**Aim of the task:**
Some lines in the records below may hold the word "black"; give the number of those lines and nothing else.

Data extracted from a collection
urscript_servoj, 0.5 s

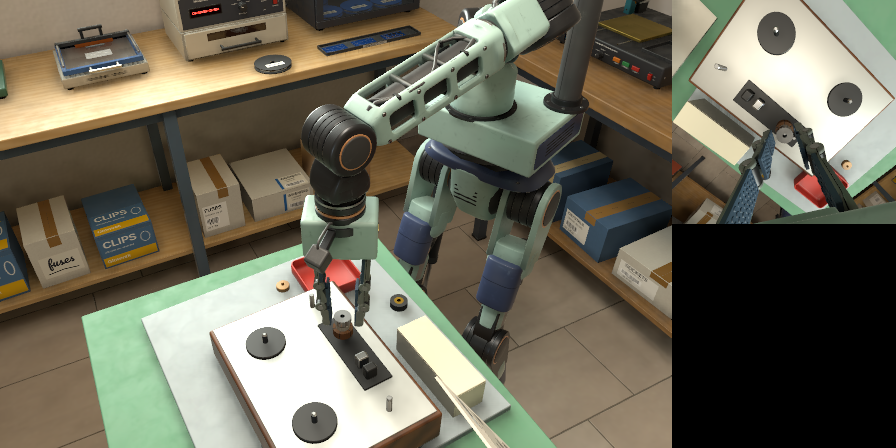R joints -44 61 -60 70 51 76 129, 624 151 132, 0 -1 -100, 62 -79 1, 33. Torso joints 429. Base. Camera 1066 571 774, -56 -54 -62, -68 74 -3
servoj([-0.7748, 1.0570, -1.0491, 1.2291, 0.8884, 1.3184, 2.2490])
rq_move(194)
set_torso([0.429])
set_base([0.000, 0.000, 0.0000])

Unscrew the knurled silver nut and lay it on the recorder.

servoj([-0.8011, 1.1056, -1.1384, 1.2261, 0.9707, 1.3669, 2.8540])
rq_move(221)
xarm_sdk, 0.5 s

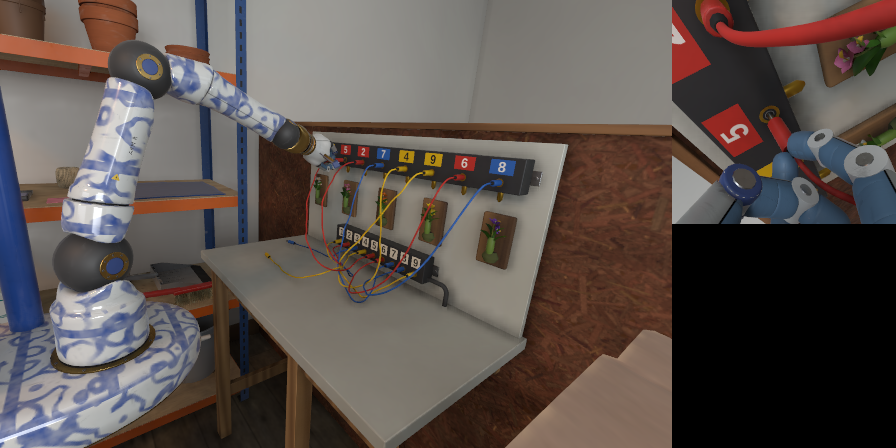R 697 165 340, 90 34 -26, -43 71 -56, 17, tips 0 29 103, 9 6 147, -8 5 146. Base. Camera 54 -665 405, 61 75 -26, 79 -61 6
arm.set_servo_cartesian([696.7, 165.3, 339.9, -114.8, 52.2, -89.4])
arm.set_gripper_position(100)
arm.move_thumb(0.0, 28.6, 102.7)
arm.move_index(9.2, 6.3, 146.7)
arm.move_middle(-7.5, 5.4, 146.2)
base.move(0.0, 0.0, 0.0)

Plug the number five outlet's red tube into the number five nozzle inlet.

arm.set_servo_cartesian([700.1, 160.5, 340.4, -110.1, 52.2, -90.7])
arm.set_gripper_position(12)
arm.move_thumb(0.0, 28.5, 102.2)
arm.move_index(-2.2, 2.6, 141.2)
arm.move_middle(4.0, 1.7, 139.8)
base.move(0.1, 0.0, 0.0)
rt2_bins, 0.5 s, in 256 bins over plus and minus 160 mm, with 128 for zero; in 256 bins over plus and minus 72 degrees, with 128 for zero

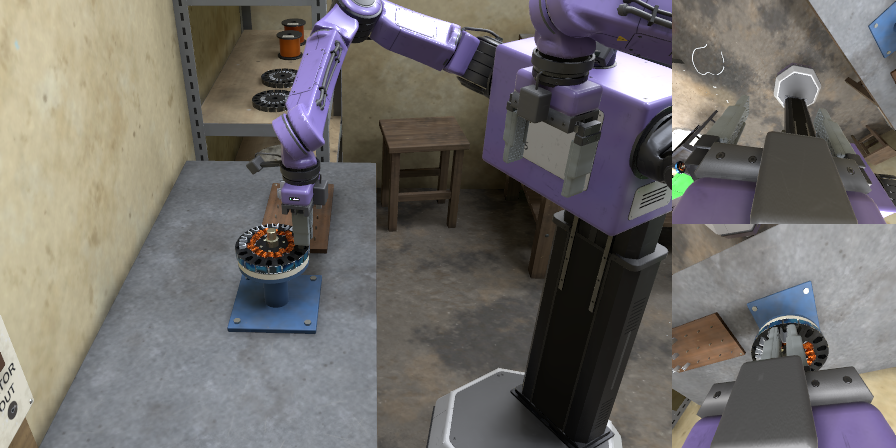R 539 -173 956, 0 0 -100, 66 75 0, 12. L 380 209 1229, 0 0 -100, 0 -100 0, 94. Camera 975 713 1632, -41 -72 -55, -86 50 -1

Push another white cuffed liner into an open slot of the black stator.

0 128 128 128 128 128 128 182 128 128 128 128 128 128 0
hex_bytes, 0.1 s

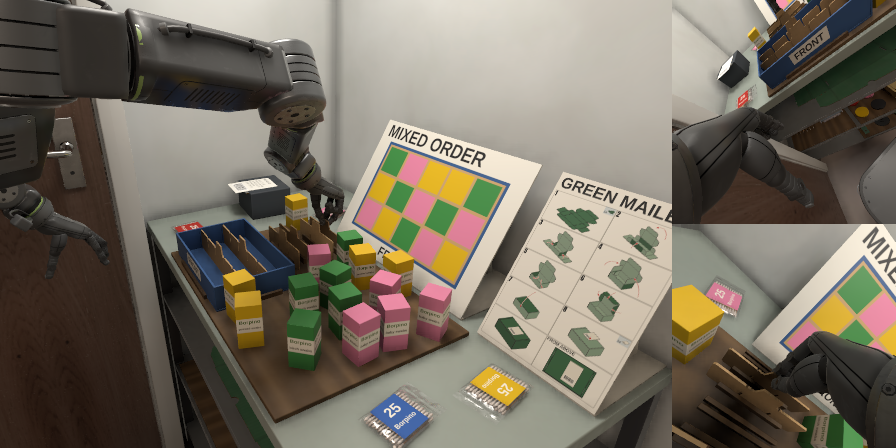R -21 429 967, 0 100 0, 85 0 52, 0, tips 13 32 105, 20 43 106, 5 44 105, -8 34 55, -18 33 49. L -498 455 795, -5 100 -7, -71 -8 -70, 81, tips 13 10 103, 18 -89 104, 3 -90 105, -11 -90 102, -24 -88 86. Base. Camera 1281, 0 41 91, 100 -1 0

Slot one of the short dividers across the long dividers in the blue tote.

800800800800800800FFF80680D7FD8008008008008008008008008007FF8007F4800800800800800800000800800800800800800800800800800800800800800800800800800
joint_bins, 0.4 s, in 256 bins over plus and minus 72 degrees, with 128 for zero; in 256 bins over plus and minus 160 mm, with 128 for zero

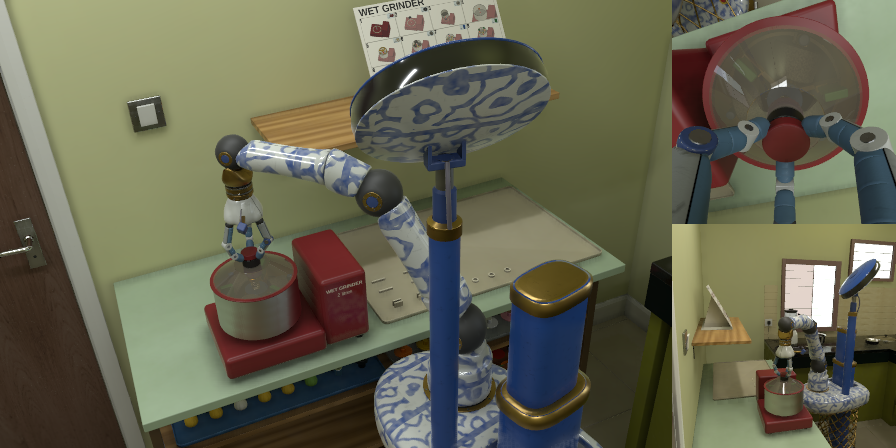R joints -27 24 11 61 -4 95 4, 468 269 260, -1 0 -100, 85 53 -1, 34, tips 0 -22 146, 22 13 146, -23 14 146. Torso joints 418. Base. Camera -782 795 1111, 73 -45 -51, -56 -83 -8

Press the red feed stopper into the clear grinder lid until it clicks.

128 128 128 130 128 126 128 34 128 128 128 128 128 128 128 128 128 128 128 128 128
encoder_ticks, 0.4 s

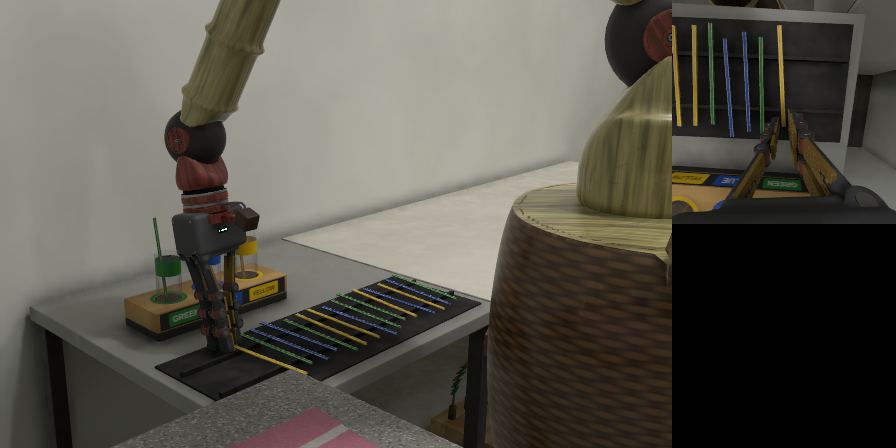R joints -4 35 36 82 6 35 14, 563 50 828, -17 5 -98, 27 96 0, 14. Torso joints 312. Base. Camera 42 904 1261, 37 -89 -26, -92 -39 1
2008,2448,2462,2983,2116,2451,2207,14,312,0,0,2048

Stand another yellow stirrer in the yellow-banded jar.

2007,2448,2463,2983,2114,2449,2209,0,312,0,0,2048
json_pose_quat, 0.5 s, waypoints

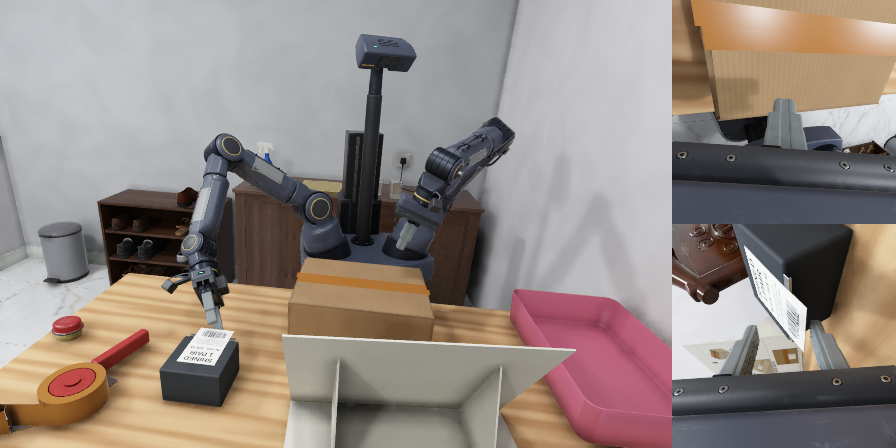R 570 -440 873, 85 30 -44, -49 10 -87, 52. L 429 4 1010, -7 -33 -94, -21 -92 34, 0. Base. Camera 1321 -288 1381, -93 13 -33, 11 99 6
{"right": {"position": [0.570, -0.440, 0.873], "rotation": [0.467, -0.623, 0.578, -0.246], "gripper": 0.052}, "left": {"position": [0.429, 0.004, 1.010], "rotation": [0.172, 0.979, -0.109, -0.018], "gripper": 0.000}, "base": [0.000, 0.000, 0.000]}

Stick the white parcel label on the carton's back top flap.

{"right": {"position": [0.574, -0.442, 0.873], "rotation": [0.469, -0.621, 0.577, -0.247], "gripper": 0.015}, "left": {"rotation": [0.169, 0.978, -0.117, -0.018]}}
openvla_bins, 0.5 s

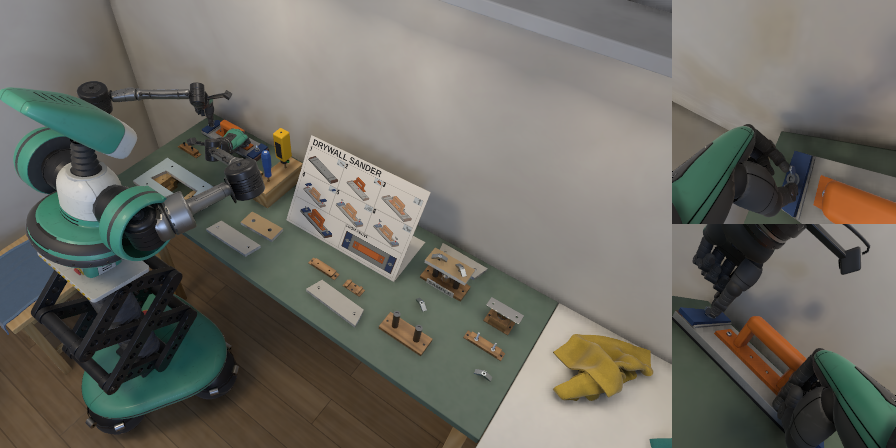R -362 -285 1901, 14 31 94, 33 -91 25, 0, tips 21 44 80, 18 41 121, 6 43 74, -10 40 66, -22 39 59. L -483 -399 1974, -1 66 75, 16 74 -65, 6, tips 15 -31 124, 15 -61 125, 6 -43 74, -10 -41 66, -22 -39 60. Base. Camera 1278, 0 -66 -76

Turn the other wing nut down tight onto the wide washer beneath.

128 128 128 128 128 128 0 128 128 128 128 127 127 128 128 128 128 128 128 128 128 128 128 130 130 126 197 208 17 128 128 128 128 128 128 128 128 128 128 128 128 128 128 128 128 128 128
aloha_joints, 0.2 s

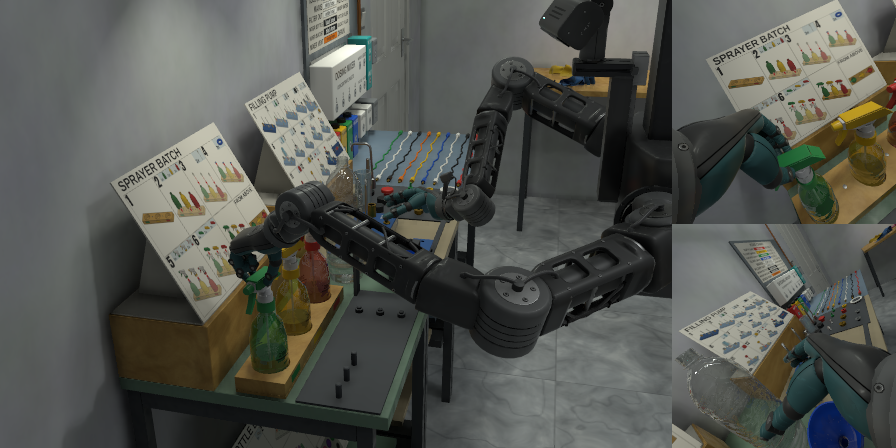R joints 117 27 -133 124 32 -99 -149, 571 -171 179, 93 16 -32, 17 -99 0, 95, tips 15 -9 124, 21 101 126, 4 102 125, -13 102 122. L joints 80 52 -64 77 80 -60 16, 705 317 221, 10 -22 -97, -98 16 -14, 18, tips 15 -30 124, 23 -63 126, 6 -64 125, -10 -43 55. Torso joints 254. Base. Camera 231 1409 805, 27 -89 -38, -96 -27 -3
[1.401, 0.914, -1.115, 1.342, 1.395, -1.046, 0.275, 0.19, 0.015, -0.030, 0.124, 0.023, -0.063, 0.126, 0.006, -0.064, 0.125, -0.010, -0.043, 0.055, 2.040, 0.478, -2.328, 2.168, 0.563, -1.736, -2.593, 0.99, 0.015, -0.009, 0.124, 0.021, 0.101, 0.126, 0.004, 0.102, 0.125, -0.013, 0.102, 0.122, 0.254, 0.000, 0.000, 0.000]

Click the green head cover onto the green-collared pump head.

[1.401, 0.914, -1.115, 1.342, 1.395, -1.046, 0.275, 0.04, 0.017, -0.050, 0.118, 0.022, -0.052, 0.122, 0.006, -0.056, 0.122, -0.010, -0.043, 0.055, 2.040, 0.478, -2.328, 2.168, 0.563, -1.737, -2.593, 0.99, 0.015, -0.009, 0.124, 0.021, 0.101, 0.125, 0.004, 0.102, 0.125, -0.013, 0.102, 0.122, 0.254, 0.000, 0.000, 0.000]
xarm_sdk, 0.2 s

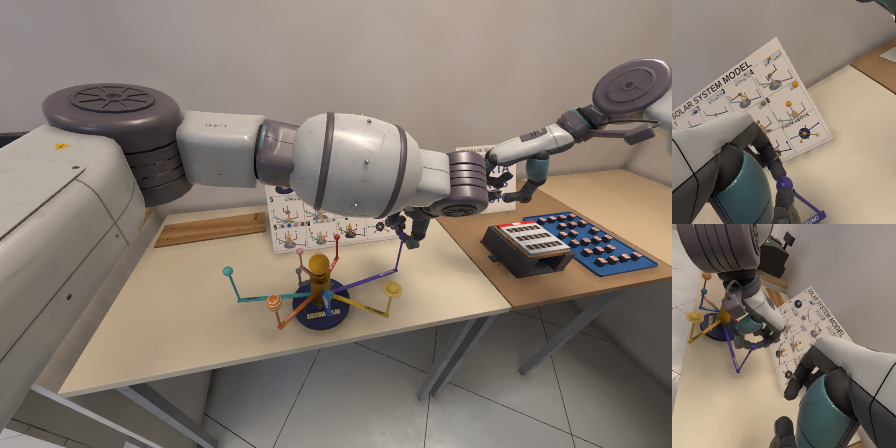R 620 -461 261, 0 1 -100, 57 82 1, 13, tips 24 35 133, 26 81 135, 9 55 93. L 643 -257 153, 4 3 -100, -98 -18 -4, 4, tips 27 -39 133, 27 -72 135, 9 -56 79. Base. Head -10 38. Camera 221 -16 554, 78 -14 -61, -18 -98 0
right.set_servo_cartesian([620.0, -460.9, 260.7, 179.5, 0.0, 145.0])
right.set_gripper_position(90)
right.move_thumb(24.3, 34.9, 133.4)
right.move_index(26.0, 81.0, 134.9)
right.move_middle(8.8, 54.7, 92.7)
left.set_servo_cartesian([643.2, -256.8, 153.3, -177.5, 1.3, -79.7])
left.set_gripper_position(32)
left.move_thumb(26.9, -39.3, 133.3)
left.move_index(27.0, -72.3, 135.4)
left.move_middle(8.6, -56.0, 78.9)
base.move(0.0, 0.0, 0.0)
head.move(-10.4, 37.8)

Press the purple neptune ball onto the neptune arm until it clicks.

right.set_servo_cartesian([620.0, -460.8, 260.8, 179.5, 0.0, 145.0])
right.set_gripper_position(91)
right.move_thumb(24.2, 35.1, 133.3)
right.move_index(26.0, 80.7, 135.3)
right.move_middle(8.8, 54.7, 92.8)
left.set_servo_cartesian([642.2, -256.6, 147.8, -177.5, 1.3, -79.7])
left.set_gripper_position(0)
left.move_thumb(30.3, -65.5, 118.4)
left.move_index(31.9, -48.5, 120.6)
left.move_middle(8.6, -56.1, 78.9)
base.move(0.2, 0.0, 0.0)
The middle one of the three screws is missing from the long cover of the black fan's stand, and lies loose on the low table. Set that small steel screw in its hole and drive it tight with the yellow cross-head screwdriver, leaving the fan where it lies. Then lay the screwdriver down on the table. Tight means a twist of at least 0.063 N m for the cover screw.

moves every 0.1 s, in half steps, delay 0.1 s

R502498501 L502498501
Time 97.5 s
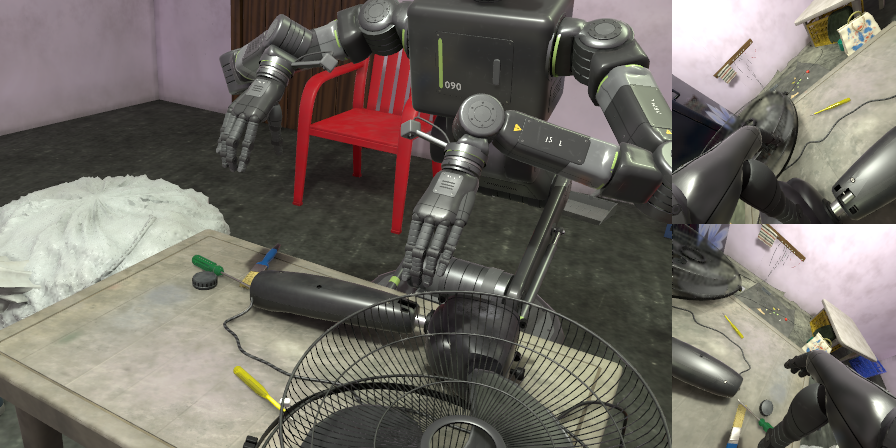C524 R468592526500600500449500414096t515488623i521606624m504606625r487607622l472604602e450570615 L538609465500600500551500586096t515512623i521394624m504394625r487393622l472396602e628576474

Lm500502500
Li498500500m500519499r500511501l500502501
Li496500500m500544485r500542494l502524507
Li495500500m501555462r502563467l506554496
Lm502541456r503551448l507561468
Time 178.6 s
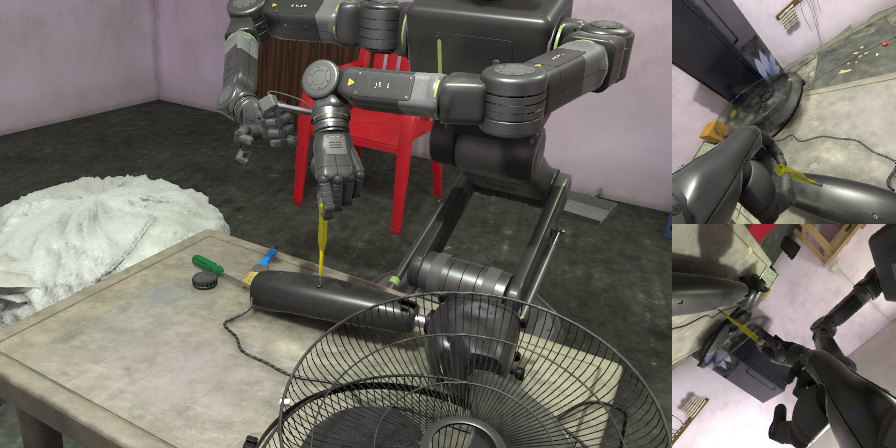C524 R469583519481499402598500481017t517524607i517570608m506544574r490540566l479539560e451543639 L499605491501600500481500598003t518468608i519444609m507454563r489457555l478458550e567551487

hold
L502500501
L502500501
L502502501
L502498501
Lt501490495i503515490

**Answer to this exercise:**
2